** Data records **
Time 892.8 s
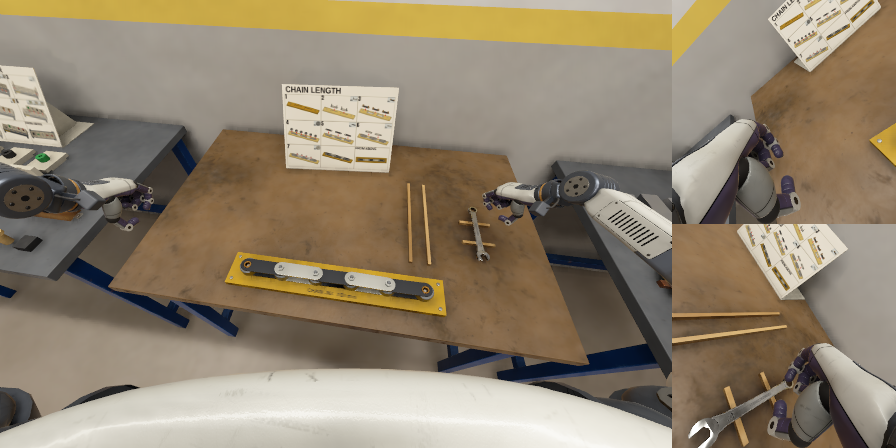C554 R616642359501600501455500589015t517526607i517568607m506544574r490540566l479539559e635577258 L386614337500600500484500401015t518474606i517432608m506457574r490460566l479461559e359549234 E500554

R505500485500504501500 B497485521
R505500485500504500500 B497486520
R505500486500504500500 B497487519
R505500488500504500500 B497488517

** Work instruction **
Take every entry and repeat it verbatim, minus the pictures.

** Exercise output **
Time 892.8 s
C554 R616642359501600501455500589015t517526607i517568607m506544574r490540566l479539559e635577258 L386614337500600500484500401015t518474606i517432608m506457574r490460566l479461559e359549234 E500554

R505500485500504501500 B497485521
R505500485500504500500 B497486520
R505500486500504500500 B497487519
R505500488500504500500 B497488517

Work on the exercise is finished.